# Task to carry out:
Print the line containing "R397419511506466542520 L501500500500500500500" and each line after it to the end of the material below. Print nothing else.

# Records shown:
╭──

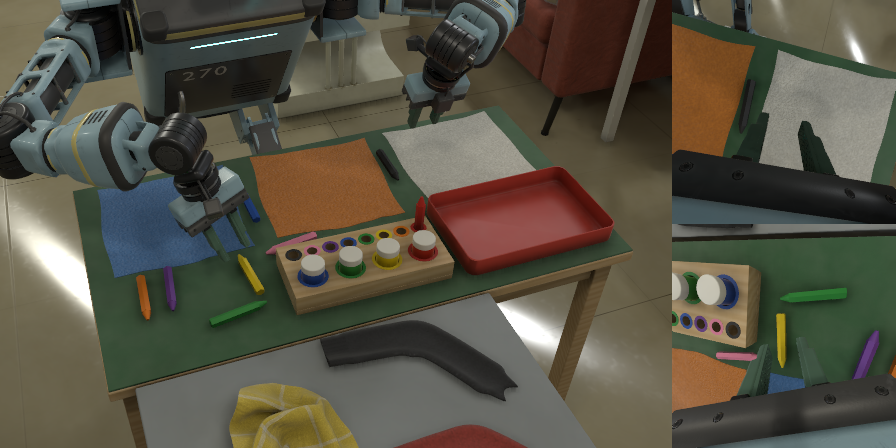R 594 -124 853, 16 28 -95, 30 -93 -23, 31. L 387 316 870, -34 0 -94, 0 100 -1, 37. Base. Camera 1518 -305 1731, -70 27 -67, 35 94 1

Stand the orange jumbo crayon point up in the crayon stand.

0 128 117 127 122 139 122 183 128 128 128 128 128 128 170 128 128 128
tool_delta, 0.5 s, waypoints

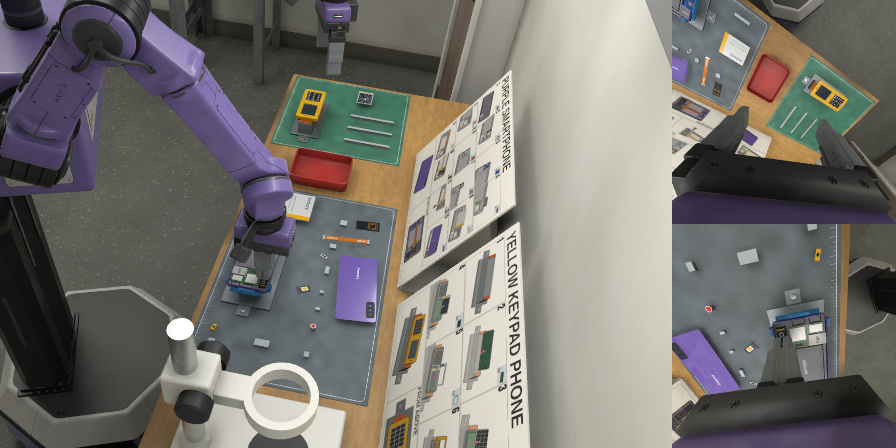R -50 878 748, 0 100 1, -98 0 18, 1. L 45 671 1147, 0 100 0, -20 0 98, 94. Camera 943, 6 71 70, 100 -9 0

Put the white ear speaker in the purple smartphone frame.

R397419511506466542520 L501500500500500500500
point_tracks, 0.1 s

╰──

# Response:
R397419511506466542520 L501500500500500500500
point_tracks, 0.1 s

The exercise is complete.